The best of production art came from Europe, Italy in particular.  And most of the artists that painted those oil paintings did so using a pseudonym.  They saved their birth names for their fine art that was marketed in  respectable European galleries. They made a living from their production painting while honing their skills in fine art. There was nothing shameful about producing  a lot of  similar landscapes or flowers or portraits. It put bread on the table and oils on the palette.

 But the fine art artists, on this side of the Atlantic,  were outraged. They cried  the public was being duped when no duping was done, only business.

Decorative art had been produced  for centuries. To this day, nobody knows which part of a Reuben was painted by Reuben or by one of the many artists who worked for him. Wall art was a product for sale and production within a reasonable time period was desirable. To speed things up,  artists formed workshops and hired on other artists. American artists, me included, stuck our nose up at artists who would sink so low to produce in bulk. Art was lofty didn't anybody know?  It wasn't a commodity. 

The Asian art market overtook the European market somewhere in the seventies. The Asian representatives would sell their artists'paintings for a lot less than the Eutropeans; so, the Asian market  became the new center for export. They didn’t paint English gardens or Paris street scenes  for over the mantle as well as the Europeans, but they did a pretty darn good job, good enough to fill the public's demand.  The “average Joe” liked having real oil  paintings in phenomenal wood frames, (Mexico was the best country for that at that time),  for a reasonable price hanging on their castle walls. He thought an authentic oil  was  much better than  a mass produced print, like a   poster. 

From what I have seen, production  paintings are still being sold in galleries. The artists producing these works have amazing skills and are prolific producers. Their dealers/agents are aggressive. I don't know whether the artists separate their production work  from their fine art work via changing their signature, but given the snobbishness of gallery owners and the American public, I would guess yes.

Volume sales is the way to make money in art like in everything else. That’s why many of us go into prints. The glicee print, from what I read in Wikipedia,  is  the best reproduction around; all of the prints come out identical.  A digital reproduction of original art is done on high quality substrates, with superior ink-jet printers and color correction. Artists often oversee the production of the prints of their work and approve it before it's brought to market.  Editions consist of about 1000 pieces; that's quite a lot considering that prior to digital print reproduction, print editions were a hundred to two hundred.  I have no idea, but wonder, if these digital editions are limited.  With no plates to destroy after printing , as in the old days, how many times are artists reproducing the same original?  Are there any rules about this? I didn't see that information.

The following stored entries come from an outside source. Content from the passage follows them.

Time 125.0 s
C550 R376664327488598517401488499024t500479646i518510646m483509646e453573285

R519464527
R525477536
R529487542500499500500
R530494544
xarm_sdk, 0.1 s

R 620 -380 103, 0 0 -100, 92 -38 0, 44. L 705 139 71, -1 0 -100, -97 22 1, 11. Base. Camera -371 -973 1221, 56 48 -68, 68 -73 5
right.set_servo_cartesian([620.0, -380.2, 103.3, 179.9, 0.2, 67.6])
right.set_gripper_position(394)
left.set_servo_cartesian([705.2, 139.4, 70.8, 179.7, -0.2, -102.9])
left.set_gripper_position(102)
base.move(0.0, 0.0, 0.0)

I find all of this information incredibly sad. The truth is as I've always known. I have a skill that will never support me or even cover my supplies.  My sales are erratic, consequently, I am not making money regularly from making art.  Could it be I'm not really an artist? Am I just a hobbiest? The IRS thinks so.

Margaret Keane was a damn good artist and one smart cookie in the fifties. Google her biography. Take a look at what she did with one slick idea. I think she's amazing. Reese Witherspoon is going to play her in an upcoming film, Big Eyes.

NOTE:
The painting you see here, to break up all this text, was done by an Italian artist who painted his way  up the ladder and into a gallery stable in Rome, where he is still represented.  We bought it on one of our buying trips to Italy in 1969.  I would have bought two of his pieces, but he was getting ready for a one man show and didn't want to part with another.  I just liked this lady sitting up in her bed observing the world go round  and him for being so candid in our discussion of art, artists and making a living with this skill that is as much a curse as it is a blessing. On one hand, we are gifted with an appreciable talent, On the other hand, that talent is useless...unless wake up and smell the coffee.  Art is a business and it always has been.